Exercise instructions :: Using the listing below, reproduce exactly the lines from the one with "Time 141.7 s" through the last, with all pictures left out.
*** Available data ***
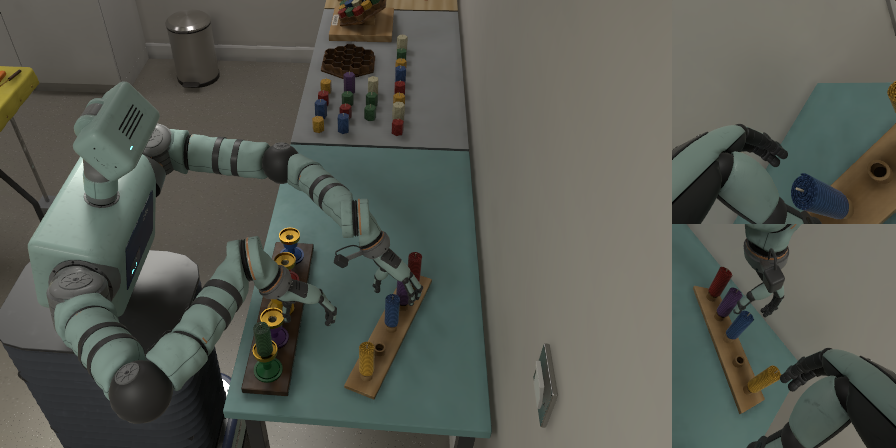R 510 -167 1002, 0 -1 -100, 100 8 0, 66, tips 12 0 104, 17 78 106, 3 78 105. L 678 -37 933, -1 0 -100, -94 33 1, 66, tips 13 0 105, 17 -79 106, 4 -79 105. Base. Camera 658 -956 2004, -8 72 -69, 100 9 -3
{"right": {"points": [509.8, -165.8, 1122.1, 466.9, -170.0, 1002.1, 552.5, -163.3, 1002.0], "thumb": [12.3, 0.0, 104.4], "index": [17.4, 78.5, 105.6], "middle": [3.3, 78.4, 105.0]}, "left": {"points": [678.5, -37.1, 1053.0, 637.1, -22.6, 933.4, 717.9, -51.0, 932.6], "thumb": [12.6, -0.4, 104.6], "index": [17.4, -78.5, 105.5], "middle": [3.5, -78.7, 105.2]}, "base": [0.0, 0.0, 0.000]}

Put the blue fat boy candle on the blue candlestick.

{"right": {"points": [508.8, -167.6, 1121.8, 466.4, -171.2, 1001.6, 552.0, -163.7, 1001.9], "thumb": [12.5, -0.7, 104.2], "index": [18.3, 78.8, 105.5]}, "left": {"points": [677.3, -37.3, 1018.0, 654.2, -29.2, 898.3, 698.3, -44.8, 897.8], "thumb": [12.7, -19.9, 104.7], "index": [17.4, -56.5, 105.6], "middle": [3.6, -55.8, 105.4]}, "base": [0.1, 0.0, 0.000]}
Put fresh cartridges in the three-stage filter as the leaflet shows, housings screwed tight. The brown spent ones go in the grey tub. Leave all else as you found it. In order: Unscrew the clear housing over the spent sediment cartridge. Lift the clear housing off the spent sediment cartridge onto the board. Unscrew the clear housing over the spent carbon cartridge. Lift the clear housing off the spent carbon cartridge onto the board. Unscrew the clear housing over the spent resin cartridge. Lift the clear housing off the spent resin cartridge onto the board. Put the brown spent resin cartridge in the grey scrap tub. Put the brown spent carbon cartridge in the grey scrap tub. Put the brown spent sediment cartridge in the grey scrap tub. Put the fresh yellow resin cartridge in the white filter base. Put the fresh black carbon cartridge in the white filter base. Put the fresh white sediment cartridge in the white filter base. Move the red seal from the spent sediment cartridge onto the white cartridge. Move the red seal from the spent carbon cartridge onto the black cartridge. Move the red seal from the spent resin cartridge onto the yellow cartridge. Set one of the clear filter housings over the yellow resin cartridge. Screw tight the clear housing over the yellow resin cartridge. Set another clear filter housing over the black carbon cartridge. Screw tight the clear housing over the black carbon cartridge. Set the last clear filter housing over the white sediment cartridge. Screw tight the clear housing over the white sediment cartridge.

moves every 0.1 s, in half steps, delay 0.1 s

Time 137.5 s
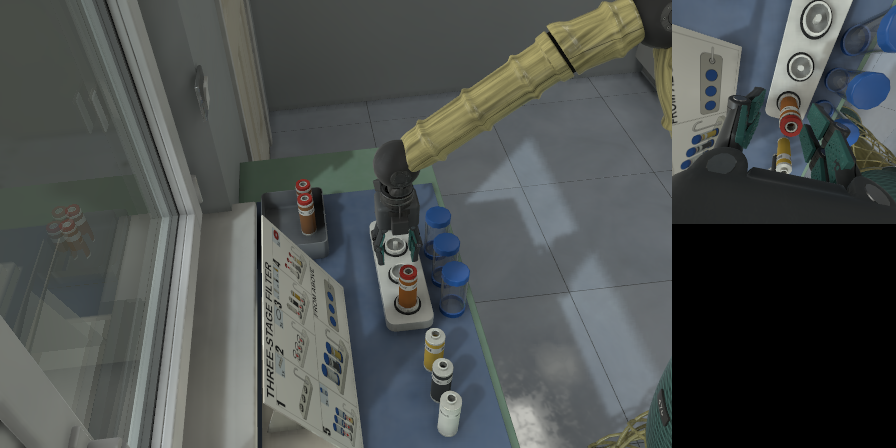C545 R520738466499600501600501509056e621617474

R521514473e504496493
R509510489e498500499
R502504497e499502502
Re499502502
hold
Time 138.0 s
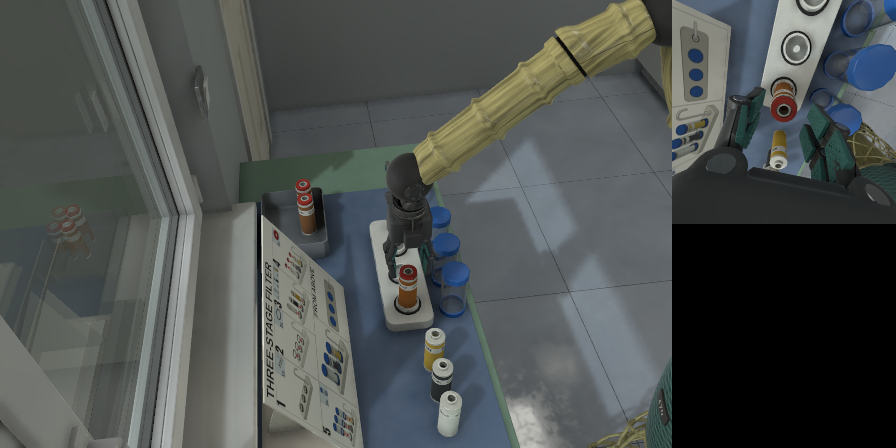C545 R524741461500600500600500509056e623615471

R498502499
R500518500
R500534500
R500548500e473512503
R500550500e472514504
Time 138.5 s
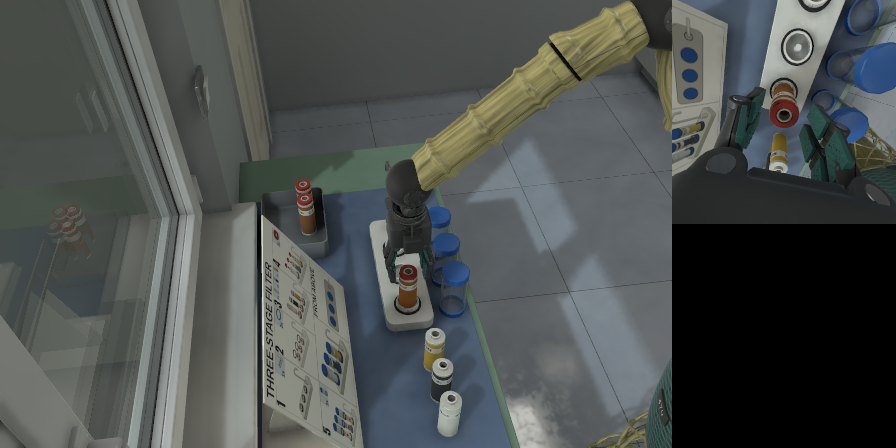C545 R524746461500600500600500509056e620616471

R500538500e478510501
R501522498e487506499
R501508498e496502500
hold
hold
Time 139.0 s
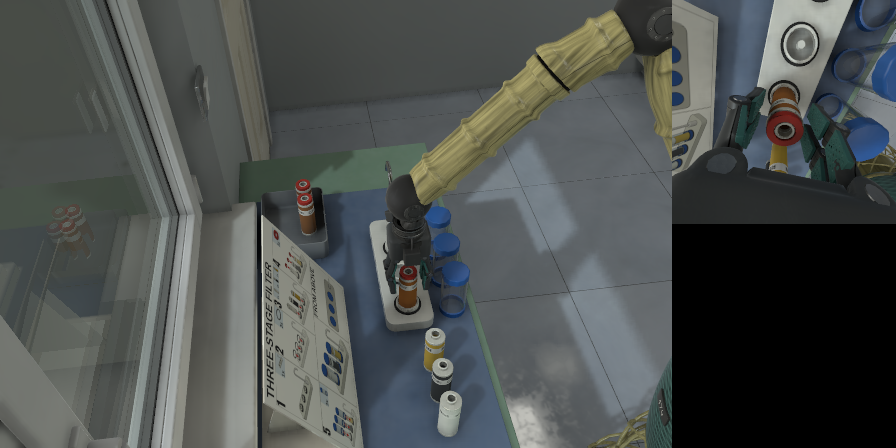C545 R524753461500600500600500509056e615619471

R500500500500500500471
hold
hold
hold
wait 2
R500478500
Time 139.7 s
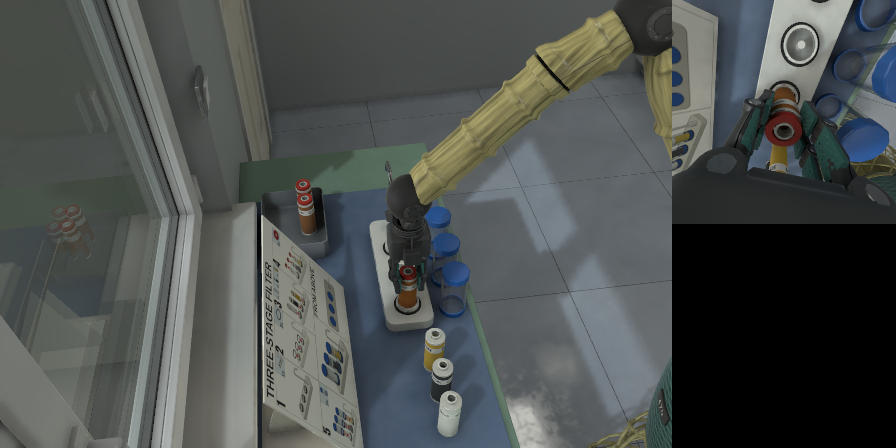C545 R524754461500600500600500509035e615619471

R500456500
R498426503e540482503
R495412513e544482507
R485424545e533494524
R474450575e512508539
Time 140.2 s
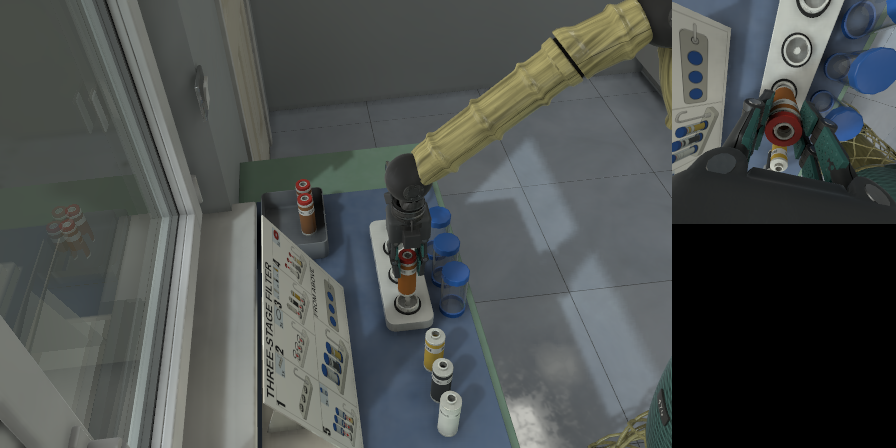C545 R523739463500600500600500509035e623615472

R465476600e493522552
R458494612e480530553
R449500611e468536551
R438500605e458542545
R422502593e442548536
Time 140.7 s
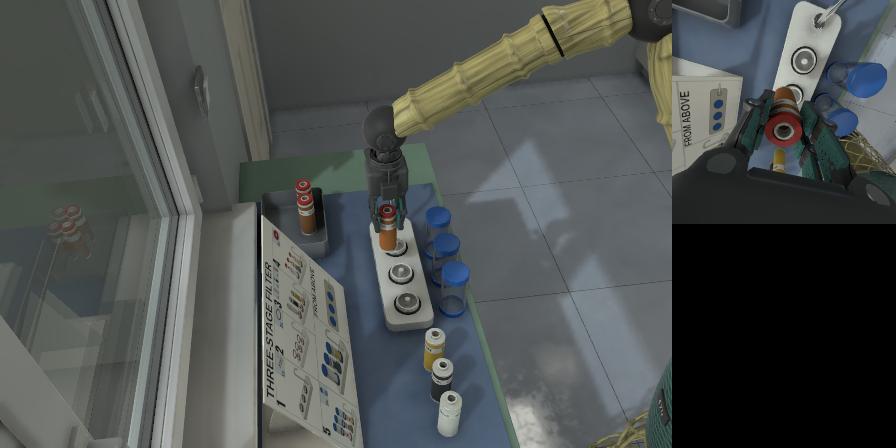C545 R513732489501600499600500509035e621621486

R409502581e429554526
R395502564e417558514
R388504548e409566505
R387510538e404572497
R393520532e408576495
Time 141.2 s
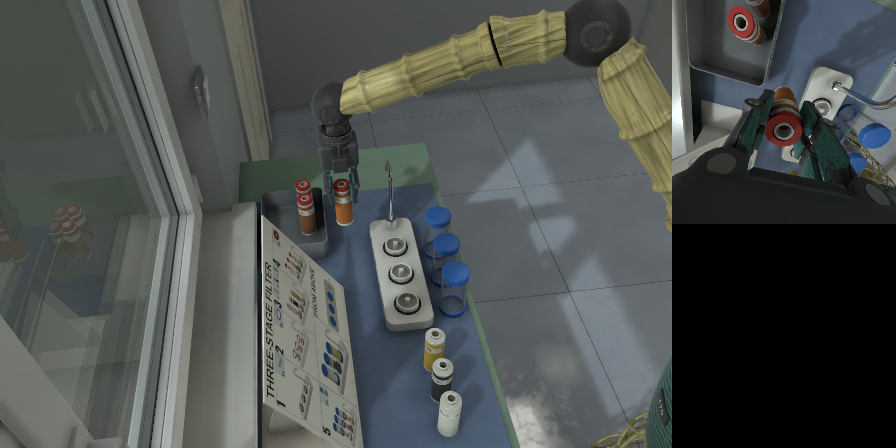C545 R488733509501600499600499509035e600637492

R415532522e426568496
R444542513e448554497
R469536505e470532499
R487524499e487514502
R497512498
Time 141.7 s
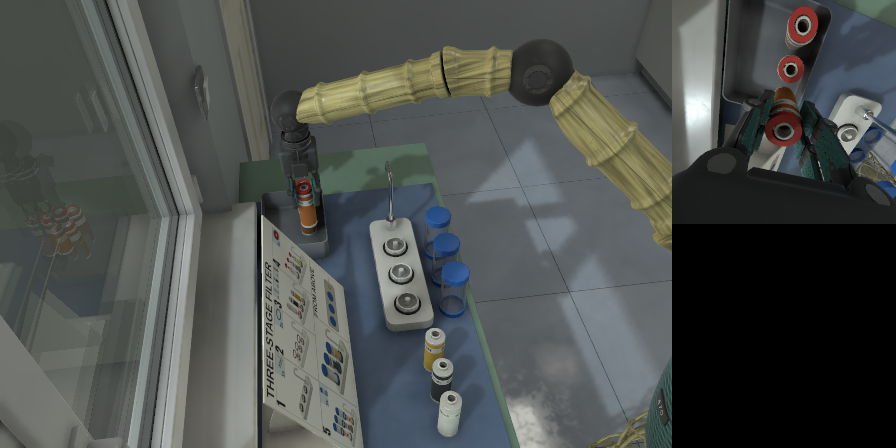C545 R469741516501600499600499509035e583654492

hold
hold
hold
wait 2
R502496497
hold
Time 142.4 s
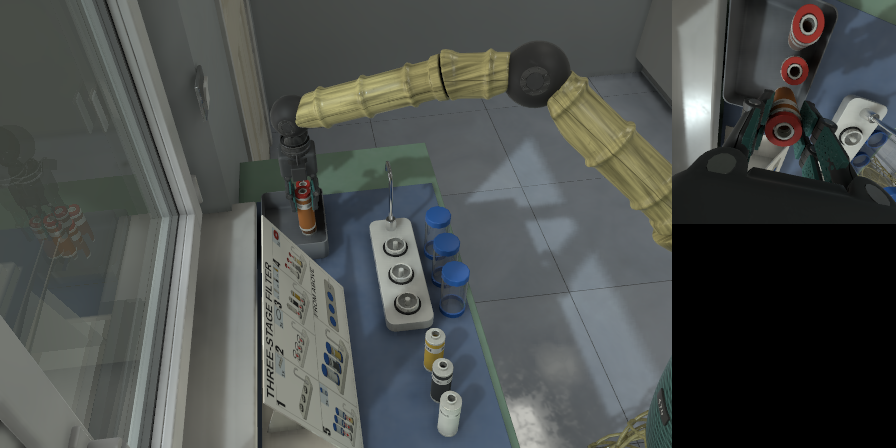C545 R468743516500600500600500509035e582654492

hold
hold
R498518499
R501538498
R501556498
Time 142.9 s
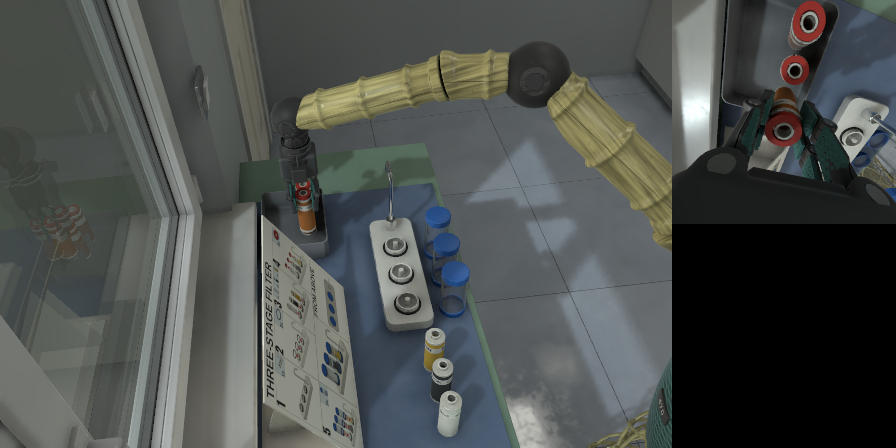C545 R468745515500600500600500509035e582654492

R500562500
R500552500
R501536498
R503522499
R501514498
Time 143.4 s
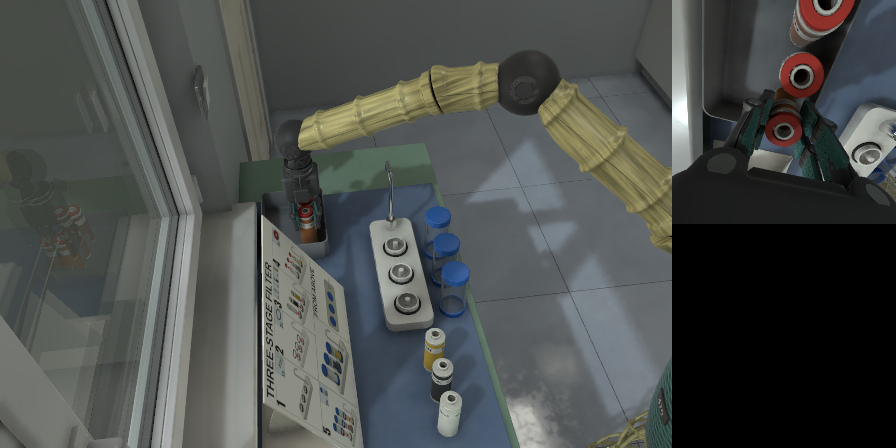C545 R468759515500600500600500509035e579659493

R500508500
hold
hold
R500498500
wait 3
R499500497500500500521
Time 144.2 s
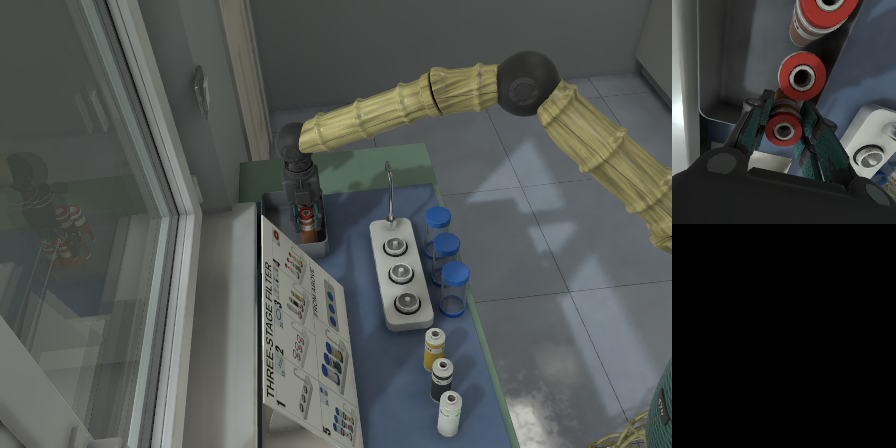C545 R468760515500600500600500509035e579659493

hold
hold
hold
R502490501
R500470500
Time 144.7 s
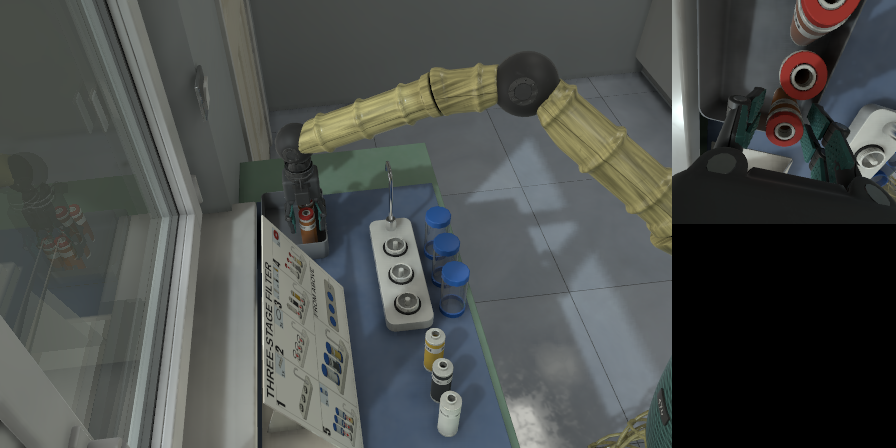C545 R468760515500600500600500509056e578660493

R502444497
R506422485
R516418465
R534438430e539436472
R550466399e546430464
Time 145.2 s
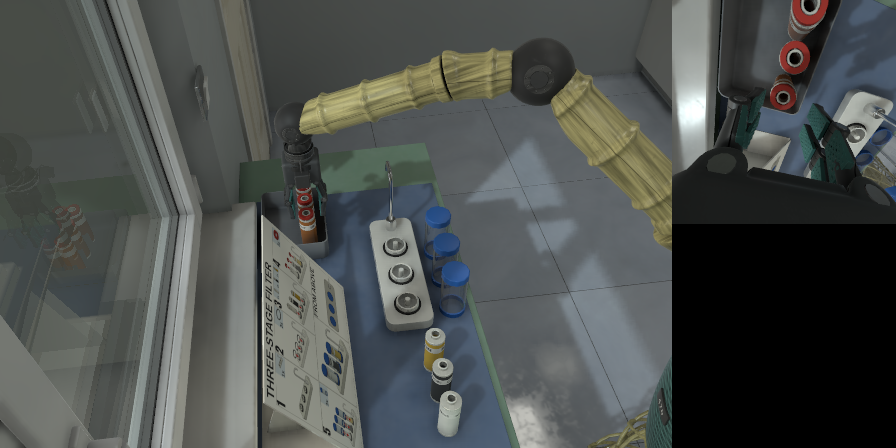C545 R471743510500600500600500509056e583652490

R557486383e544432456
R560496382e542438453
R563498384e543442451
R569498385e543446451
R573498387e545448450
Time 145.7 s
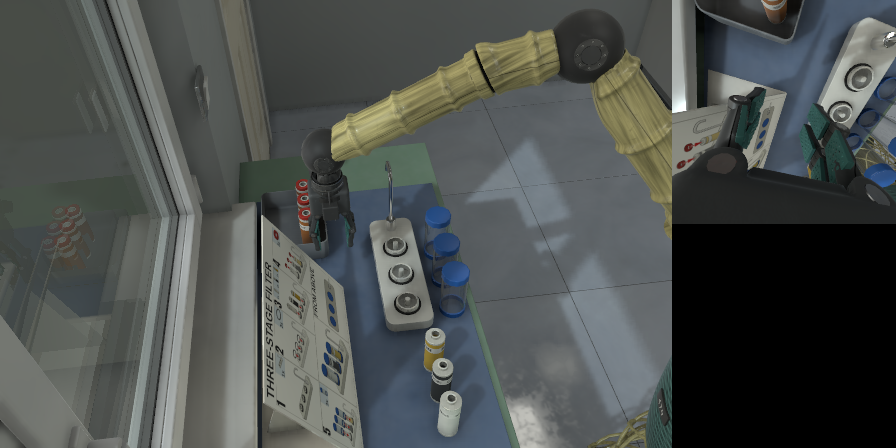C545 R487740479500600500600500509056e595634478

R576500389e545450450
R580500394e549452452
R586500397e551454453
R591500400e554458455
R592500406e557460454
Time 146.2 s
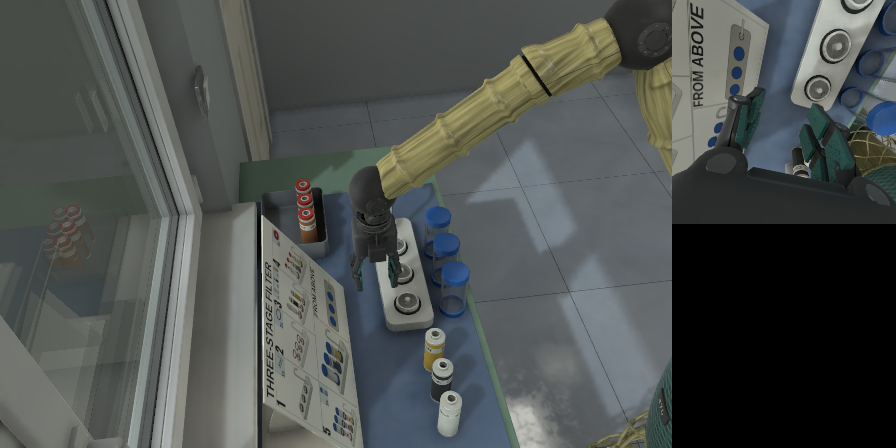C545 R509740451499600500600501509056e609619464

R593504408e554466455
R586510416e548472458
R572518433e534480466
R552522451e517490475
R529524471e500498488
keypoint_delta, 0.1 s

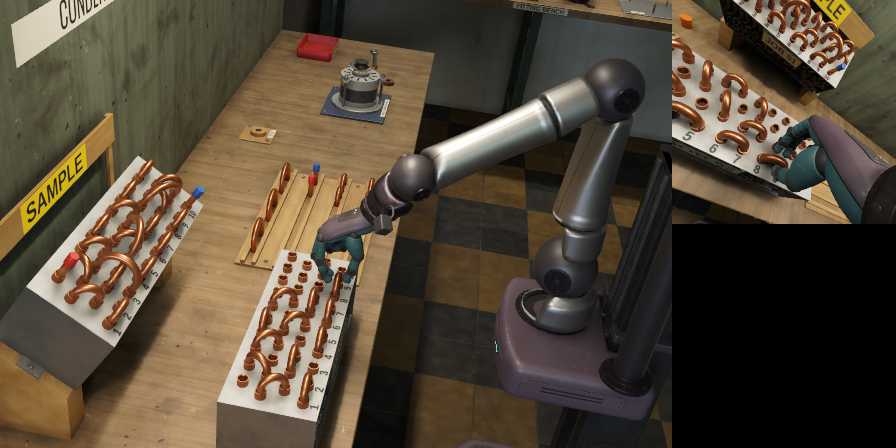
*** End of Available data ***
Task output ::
Time 141.7 s
C545 R469741516501600499600499509035e583654492

hold
hold
hold
wait 2
R502496497
hold
Time 142.4 s
C545 R468743516500600500600500509035e582654492

hold
hold
R498518499
R501538498
R501556498
Time 142.9 s
C545 R468745515500600500600500509035e582654492

R500562500
R500552500
R501536498
R503522499
R501514498
Time 143.4 s
C545 R468759515500600500600500509035e579659493

R500508500
hold
hold
R500498500
wait 3
R499500497500500500521
Time 144.2 s
C545 R468760515500600500600500509035e579659493

hold
hold
hold
R502490501
R500470500
Time 144.7 s
C545 R468760515500600500600500509056e578660493

R502444497
R506422485
R516418465
R534438430e539436472
R550466399e546430464
Time 145.2 s
C545 R471743510500600500600500509056e583652490

R557486383e544432456
R560496382e542438453
R563498384e543442451
R569498385e543446451
R573498387e545448450
Time 145.7 s
C545 R487740479500600500600500509056e595634478

R576500389e545450450
R580500394e549452452
R586500397e551454453
R591500400e554458455
R592500406e557460454
Time 146.2 s
C545 R509740451499600500600501509056e609619464

R593504408e554466455
R586510416e548472458
R572518433e534480466
R552522451e517490475
R529524471e500498488
keypoint_delta, 0.1 s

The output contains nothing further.